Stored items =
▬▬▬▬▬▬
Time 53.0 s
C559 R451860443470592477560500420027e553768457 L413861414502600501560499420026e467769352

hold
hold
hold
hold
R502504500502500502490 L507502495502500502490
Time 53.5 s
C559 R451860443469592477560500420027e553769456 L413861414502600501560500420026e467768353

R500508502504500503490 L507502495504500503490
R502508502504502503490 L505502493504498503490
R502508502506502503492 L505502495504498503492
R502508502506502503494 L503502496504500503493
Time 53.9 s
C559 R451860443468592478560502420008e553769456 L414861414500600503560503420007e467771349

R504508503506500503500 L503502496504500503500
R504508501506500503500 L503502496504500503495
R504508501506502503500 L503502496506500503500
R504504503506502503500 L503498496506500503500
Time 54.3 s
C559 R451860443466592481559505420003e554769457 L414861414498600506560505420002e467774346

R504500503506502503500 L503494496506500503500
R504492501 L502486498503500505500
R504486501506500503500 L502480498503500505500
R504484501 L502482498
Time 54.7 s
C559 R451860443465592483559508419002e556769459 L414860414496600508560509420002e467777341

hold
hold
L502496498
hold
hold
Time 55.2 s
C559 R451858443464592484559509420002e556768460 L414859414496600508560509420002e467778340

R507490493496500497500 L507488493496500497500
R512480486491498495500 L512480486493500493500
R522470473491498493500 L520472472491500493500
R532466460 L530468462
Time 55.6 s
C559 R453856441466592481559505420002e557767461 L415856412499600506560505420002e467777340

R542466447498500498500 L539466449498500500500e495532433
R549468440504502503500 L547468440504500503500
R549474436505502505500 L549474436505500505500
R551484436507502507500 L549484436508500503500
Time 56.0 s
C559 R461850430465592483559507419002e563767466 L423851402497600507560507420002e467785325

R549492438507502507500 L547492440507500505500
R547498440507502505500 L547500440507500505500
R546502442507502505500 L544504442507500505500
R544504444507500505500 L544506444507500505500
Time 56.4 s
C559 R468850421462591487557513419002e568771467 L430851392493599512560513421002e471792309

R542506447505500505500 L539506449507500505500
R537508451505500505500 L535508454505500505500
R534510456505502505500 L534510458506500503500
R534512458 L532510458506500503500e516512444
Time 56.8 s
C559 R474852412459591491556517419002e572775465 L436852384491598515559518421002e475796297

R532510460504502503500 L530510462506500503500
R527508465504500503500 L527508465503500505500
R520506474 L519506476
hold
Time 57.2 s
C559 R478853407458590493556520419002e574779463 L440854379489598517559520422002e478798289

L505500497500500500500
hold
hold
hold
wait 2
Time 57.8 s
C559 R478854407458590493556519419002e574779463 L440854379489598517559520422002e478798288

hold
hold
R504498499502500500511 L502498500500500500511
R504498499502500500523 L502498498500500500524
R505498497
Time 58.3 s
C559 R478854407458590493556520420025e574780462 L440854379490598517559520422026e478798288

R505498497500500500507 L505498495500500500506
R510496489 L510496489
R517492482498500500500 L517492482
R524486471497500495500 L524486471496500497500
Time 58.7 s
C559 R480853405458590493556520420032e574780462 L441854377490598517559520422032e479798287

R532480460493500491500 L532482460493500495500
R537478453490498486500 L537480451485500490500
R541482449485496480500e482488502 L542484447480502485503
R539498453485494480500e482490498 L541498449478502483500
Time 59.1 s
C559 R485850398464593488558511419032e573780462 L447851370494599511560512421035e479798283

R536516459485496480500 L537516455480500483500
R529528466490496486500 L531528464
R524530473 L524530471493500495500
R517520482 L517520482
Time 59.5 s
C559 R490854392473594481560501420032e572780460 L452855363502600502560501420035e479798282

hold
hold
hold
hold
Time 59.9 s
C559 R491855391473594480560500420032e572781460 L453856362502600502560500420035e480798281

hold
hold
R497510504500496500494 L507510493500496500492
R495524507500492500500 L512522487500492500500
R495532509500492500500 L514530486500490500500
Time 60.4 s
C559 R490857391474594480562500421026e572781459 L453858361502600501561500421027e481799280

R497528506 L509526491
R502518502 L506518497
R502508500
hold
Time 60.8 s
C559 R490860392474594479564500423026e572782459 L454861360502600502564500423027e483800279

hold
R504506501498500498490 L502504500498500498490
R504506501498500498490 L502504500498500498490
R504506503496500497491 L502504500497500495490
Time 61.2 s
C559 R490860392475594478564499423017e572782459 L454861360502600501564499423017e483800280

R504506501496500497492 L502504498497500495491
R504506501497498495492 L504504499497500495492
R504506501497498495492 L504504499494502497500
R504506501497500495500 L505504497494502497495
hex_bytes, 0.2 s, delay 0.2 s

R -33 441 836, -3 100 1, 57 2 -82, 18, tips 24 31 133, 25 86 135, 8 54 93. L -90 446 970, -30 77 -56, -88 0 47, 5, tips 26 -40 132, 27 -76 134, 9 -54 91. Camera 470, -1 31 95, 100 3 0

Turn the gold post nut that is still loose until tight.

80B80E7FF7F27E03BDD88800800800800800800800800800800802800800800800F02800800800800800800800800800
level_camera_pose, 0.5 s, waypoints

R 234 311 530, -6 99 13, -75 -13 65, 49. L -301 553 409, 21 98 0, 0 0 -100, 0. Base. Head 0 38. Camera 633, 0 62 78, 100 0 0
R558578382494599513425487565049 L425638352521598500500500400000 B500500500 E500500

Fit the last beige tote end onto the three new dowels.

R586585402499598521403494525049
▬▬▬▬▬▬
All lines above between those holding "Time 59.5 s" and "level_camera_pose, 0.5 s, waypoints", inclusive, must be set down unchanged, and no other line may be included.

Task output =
Time 59.5 s
C559 R490854392473594481560501420032e572780460 L452855363502600502560501420035e479798282

hold
hold
hold
hold
Time 59.9 s
C559 R491855391473594480560500420032e572781460 L453856362502600502560500420035e480798281

hold
hold
R497510504500496500494 L507510493500496500492
R495524507500492500500 L512522487500492500500
R495532509500492500500 L514530486500490500500
Time 60.4 s
C559 R490857391474594480562500421026e572781459 L453858361502600501561500421027e481799280

R497528506 L509526491
R502518502 L506518497
R502508500
hold
Time 60.8 s
C559 R490860392474594479564500423026e572782459 L454861360502600502564500423027e483800279

hold
R504506501498500498490 L502504500498500498490
R504506501498500498490 L502504500498500498490
R504506503496500497491 L502504500497500495490
Time 61.2 s
C559 R490860392475594478564499423017e572782459 L454861360502600501564499423017e483800280

R504506501496500497492 L502504498497500495491
R504506501497498495492 L504504499497500495492
R504506501497498495492 L504504499494502497500
R504506501497500495500 L505504497494502497495
hex_bytes, 0.2 s, delay 0.2 s

R -33 441 836, -3 100 1, 57 2 -82, 18, tips 24 31 133, 25 86 135, 8 54 93. L -90 446 970, -30 77 -56, -88 0 47, 5, tips 26 -40 132, 27 -76 134, 9 -54 91. Camera 470, -1 31 95, 100 3 0

Turn the gold post nut that is still loose until tight.

80B80E7FF7F27E03BDD88800800800800800800800800800800802800800800800F02800800800800800800800800800
level_camera_pose, 0.5 s, waypoints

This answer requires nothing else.